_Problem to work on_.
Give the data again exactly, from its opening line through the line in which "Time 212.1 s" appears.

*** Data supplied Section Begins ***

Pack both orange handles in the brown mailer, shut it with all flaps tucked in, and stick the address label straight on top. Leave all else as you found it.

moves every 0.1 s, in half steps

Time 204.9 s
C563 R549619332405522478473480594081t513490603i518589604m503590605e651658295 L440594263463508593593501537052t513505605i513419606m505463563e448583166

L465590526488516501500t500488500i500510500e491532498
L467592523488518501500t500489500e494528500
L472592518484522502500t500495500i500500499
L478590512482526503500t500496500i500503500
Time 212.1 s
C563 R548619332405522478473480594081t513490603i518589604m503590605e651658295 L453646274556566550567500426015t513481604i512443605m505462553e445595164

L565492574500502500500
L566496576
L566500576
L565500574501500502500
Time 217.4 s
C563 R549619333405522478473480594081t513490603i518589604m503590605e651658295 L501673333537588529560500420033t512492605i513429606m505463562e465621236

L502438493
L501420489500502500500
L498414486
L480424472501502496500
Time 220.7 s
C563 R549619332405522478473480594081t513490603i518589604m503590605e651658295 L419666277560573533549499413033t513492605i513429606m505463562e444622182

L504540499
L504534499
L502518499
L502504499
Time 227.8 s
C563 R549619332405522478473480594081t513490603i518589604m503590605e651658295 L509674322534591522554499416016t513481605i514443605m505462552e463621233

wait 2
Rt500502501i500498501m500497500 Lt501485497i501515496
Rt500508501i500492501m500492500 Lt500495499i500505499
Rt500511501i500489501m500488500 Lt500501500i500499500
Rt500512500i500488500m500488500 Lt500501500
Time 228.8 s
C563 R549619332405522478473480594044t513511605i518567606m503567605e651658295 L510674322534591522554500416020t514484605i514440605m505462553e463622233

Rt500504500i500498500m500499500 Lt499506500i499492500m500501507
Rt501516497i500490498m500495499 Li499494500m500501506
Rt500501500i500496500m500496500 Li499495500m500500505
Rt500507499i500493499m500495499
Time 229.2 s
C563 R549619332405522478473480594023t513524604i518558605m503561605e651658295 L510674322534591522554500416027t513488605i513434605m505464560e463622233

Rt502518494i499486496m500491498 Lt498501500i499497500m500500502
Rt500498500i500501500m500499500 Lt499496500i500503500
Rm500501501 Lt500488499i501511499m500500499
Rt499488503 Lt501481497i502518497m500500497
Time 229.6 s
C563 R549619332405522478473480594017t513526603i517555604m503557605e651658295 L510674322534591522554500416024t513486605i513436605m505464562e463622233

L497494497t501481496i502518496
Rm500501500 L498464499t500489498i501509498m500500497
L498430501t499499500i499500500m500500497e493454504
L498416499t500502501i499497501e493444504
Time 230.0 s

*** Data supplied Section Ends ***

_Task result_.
Pack both orange handles in the brown mailer, shut it with all flaps tucked in, and stick the address label straight on top. Leave all else as you found it.

moves every 0.1 s, in half steps

Time 204.9 s
C563 R549619332405522478473480594081t513490603i518589604m503590605e651658295 L440594263463508593593501537052t513505605i513419606m505463563e448583166

L465590526488516501500t500488500i500510500e491532498
L467592523488518501500t500489500e494528500
L472592518484522502500t500495500i500500499
L478590512482526503500t500496500i500503500
Time 212.1 s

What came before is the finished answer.